Un’inaccettabile discriminazione. E tanta confusione.
di Marco Fortunato
Una decisione discriminatoria e per questo inaccettabile. Dal primo di maggio nella stragrande maggioranza dei luoghi al chiuso la mascherina (non la FFP2 ma la semplice mascherina) è solo raccomandata e si fa leva sul senso di responsabilità delle persone. Al cinema invece no e l’obbligo di indossare la mascherina FFP2 è stato prorogato fino al 15 giugno, come negli ospedali e nei mezzi di trasporto. Per i trasporti l’esigenza è legata al cronico problema del sovraffollamento, per gli ospedali, ambienti dove la tutela dei più fragili e deboli costituisce la massima priorità per la collettività, la FFP2 sembra imprescindibile anche se la nuova normativa testualmente richiede ai visitatori un generico dispositivo di protezione delle vie respiratorie.
Davvero, dunque, appare senza logica la richiesta di obbligare il pubblico ad indossare la mascherina FFP2 in un momento in cui, purtroppo, il comparto è ancora in grande difficoltà e il rischio del sovraffollamento è decisamente remoto. Ma anche se così non fosse è bene ricordare che la normativa di pubblico spettacolo italiana, comprendente anche le disposizioni in tema di obbligo di ricambio d’aria, di installazione di idonei impianti dimensionati sul massimo affollamento e sul volume delle sale, è tra le più stringenti imposte a livello internazionale. E allora perché questo accanimento?

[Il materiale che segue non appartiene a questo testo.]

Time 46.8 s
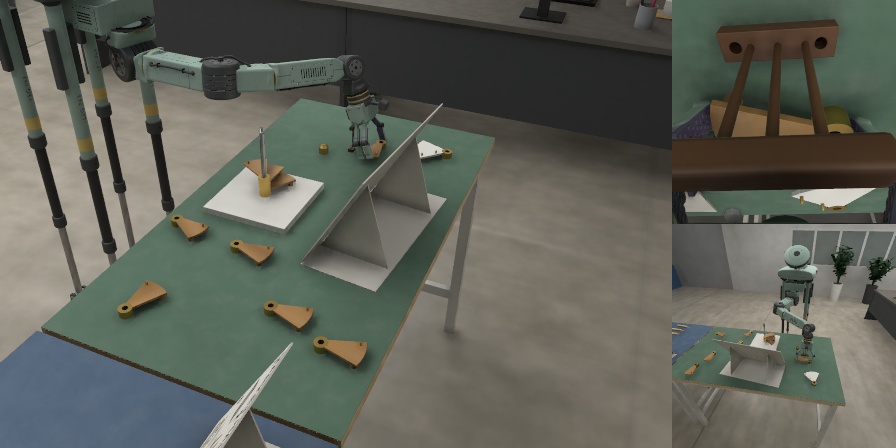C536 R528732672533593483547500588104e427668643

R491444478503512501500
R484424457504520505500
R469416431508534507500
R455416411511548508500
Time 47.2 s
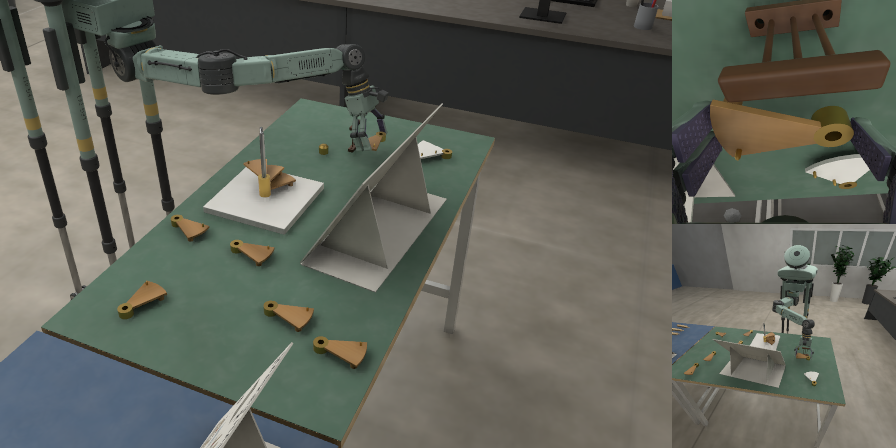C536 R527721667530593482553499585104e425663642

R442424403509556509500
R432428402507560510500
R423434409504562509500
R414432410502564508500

Chiunque sia entrato in una sala cinematografica negli ultimi due anni ha potuto verificare personalmente il grande impegno nel rispetto di tutte le normative sia da parte degli operatori che del pubblico, malgrado l’oggettiva complessità nel farlo: complici leggi e regolamenti poco chiari, spesso comunicati all’ultimo minuto (e non è un modo di dire, basti ricordare quanto accaduto alla Vigilia di Natale quando furono emanate le norme valide dal giorno successivo!)

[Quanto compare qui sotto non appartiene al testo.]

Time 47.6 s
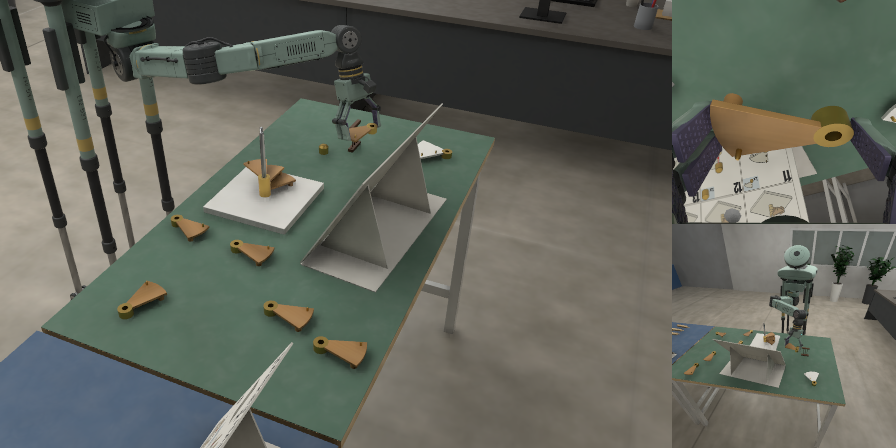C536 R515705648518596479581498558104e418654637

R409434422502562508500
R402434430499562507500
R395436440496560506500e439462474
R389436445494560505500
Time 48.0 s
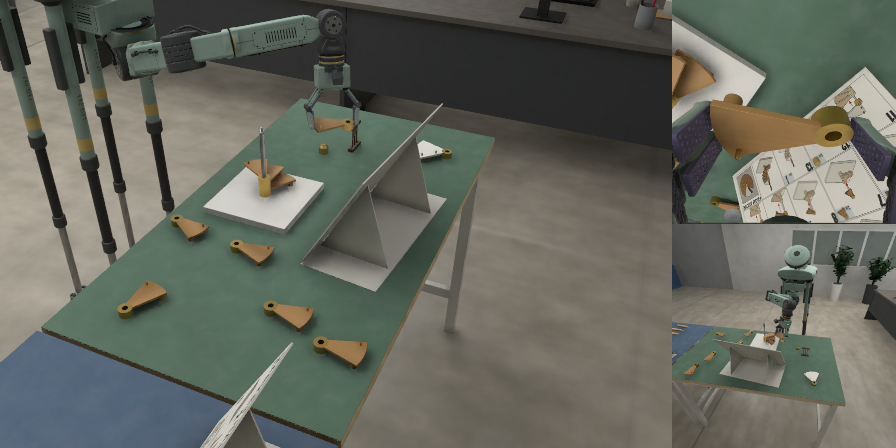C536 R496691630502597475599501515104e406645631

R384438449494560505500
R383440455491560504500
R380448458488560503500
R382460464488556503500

Ma ciò che conta è il principio di uguaglianza. Non ci siamo mai opposti alle regole ma pretendiamo che ci sia uniformità di trattamento. Altrimenti appunto diventa una discriminazione senza significato che avrà il solo risultato di penalizzare un settore che ha già subito un enorme contraccolpo dalla pandemia.

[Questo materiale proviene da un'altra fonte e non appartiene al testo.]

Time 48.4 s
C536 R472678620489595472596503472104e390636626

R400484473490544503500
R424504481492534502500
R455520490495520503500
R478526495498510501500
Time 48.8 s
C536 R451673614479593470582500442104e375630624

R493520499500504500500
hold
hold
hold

Esiste, per fortuna, ancora una possibilità di rimediare. Nel percorso di conversione del Decreto Legge il Parlamento potrebbe, con un emendamento, cancellare quest’assurdità. Sarebbe un primo passo ma molto significativo. Ad esso dovrebbero poi fare seguito i più volte auspicati interventi strutturali da parte del Ministero per porre rimedio alle criticità strutturali del settore. Proprio su quest’ultime, a partire dal tema delle windows (a cui più volte abbiamo accennato e sulle quali si stanno rincorrendo dichiarazioni contraddittorie) fino alla distribuzione delle risorse all’interno della filiera, è necessario un approfondimento per elaborare un’immediata revisione.